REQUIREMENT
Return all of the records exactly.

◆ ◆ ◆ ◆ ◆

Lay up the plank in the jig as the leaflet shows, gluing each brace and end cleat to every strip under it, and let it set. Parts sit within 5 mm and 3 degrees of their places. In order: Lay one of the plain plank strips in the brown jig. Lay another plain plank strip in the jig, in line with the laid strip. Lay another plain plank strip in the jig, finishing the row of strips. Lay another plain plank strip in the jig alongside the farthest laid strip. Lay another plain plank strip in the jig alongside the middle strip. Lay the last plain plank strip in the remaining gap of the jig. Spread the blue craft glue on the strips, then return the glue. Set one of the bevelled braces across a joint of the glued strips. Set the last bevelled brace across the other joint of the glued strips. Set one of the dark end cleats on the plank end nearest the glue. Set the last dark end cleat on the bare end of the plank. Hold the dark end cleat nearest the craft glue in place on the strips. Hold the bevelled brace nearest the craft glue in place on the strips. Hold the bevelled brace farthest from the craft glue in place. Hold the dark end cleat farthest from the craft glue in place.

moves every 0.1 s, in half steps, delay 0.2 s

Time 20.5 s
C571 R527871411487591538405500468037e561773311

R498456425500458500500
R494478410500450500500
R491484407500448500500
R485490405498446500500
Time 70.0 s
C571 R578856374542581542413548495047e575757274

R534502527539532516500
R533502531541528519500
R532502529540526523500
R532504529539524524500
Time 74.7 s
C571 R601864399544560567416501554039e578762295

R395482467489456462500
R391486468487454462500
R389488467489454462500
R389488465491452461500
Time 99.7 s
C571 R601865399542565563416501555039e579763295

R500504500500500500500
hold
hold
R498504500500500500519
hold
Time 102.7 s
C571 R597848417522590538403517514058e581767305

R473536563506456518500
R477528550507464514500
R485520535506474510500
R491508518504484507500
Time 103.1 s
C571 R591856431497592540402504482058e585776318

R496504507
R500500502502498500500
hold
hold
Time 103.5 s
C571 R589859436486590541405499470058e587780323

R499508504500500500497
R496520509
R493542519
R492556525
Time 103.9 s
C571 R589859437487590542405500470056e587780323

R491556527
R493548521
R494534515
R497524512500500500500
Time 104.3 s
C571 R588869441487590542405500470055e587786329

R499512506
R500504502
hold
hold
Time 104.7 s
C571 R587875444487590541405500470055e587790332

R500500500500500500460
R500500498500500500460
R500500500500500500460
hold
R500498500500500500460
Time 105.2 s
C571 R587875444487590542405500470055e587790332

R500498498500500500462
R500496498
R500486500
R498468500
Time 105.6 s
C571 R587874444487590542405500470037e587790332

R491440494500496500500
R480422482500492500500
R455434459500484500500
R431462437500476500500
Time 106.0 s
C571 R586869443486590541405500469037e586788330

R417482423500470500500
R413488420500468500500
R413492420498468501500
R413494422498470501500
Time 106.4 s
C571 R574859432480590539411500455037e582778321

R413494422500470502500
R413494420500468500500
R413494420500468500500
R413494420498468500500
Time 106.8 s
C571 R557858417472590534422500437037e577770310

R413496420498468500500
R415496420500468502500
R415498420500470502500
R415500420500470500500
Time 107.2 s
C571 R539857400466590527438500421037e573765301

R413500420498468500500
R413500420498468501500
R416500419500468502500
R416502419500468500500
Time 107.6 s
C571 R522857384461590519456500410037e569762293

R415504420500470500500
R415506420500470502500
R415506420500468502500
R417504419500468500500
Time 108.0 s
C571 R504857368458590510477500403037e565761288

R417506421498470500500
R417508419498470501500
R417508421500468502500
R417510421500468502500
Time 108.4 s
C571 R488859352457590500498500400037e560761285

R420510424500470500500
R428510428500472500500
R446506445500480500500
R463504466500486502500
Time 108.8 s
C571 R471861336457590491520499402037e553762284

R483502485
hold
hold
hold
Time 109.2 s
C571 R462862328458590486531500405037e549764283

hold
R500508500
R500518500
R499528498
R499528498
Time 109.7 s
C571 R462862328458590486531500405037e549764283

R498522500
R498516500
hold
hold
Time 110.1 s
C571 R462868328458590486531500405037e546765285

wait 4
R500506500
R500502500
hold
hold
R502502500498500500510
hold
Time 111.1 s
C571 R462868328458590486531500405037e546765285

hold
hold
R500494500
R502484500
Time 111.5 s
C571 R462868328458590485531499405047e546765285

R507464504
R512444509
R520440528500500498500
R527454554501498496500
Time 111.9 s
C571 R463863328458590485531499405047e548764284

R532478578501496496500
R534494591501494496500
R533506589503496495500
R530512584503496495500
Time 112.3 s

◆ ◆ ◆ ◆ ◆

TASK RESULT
Lay up the plank in the jig as the leaflet shows, gluing each brace and end cleat to every strip under it, and let it set. Parts sit within 5 mm and 3 degrees of their places. In order: Lay one of the plain plank strips in the brown jig. Lay another plain plank strip in the jig, in line with the laid strip. Lay another plain plank strip in the jig, finishing the row of strips. Lay another plain plank strip in the jig alongside the farthest laid strip. Lay another plain plank strip in the jig alongside the middle strip. Lay the last plain plank strip in the remaining gap of the jig. Spread the blue craft glue on the strips, then return the glue. Set one of the bevelled braces across a joint of the glued strips. Set the last bevelled brace across the other joint of the glued strips. Set one of the dark end cleats on the plank end nearest the glue. Set the last dark end cleat on the bare end of the plank. Hold the dark end cleat nearest the craft glue in place on the strips. Hold the bevelled brace nearest the craft glue in place on the strips. Hold the bevelled brace farthest from the craft glue in place. Hold the dark end cleat farthest from the craft glue in place.

moves every 0.1 s, in half steps, delay 0.2 s

Time 20.5 s
C571 R527871411487591538405500468037e561773311

R498456425500458500500
R494478410500450500500
R491484407500448500500
R485490405498446500500
Time 70.0 s
C571 R578856374542581542413548495047e575757274

R534502527539532516500
R533502531541528519500
R532502529540526523500
R532504529539524524500
Time 74.7 s
C571 R601864399544560567416501554039e578762295

R395482467489456462500
R391486468487454462500
R389488467489454462500
R389488465491452461500
Time 99.7 s
C571 R601865399542565563416501555039e579763295

R500504500500500500500
hold
hold
R498504500500500500519
hold
Time 102.7 s
C571 R597848417522590538403517514058e581767305

R473536563506456518500
R477528550507464514500
R485520535506474510500
R491508518504484507500
Time 103.1 s
C571 R591856431497592540402504482058e585776318

R496504507
R500500502502498500500
hold
hold
Time 103.5 s
C571 R589859436486590541405499470058e587780323

R499508504500500500497
R496520509
R493542519
R492556525
Time 103.9 s
C571 R589859437487590542405500470056e587780323

R491556527
R493548521
R494534515
R497524512500500500500
Time 104.3 s
C571 R588869441487590542405500470055e587786329

R499512506
R500504502
hold
hold
Time 104.7 s
C571 R587875444487590541405500470055e587790332

R500500500500500500460
R500500498500500500460
R500500500500500500460
hold
R500498500500500500460
Time 105.2 s
C571 R587875444487590542405500470055e587790332

R500498498500500500462
R500496498
R500486500
R498468500
Time 105.6 s
C571 R587874444487590542405500470037e587790332

R491440494500496500500
R480422482500492500500
R455434459500484500500
R431462437500476500500
Time 106.0 s
C571 R586869443486590541405500469037e586788330

R417482423500470500500
R413488420500468500500
R413492420498468501500
R413494422498470501500
Time 106.4 s
C571 R574859432480590539411500455037e582778321

R413494422500470502500
R413494420500468500500
R413494420500468500500
R413494420498468500500
Time 106.8 s
C571 R557858417472590534422500437037e577770310

R413496420498468500500
R415496420500468502500
R415498420500470502500
R415500420500470500500
Time 107.2 s
C571 R539857400466590527438500421037e573765301

R413500420498468500500
R413500420498468501500
R416500419500468502500
R416502419500468500500
Time 107.6 s
C571 R522857384461590519456500410037e569762293

R415504420500470500500
R415506420500470502500
R415506420500468502500
R417504419500468500500
Time 108.0 s
C571 R504857368458590510477500403037e565761288

R417506421498470500500
R417508419498470501500
R417508421500468502500
R417510421500468502500
Time 108.4 s
C571 R488859352457590500498500400037e560761285

R420510424500470500500
R428510428500472500500
R446506445500480500500
R463504466500486502500
Time 108.8 s
C571 R471861336457590491520499402037e553762284

R483502485
hold
hold
hold
Time 109.2 s
C571 R462862328458590486531500405037e549764283

hold
R500508500
R500518500
R499528498
R499528498
Time 109.7 s
C571 R462862328458590486531500405037e549764283

R498522500
R498516500
hold
hold
Time 110.1 s
C571 R462868328458590486531500405037e546765285

wait 4
R500506500
R500502500
hold
hold
R502502500498500500510
hold
Time 111.1 s
C571 R462868328458590486531500405037e546765285

hold
hold
R500494500
R502484500
Time 111.5 s
C571 R462868328458590485531499405047e546765285

R507464504
R512444509
R520440528500500498500
R527454554501498496500
Time 111.9 s
C571 R463863328458590485531499405047e548764284

R532478578501496496500
R534494591501494496500
R533506589503496495500
R530512584503496495500
Time 112.3 s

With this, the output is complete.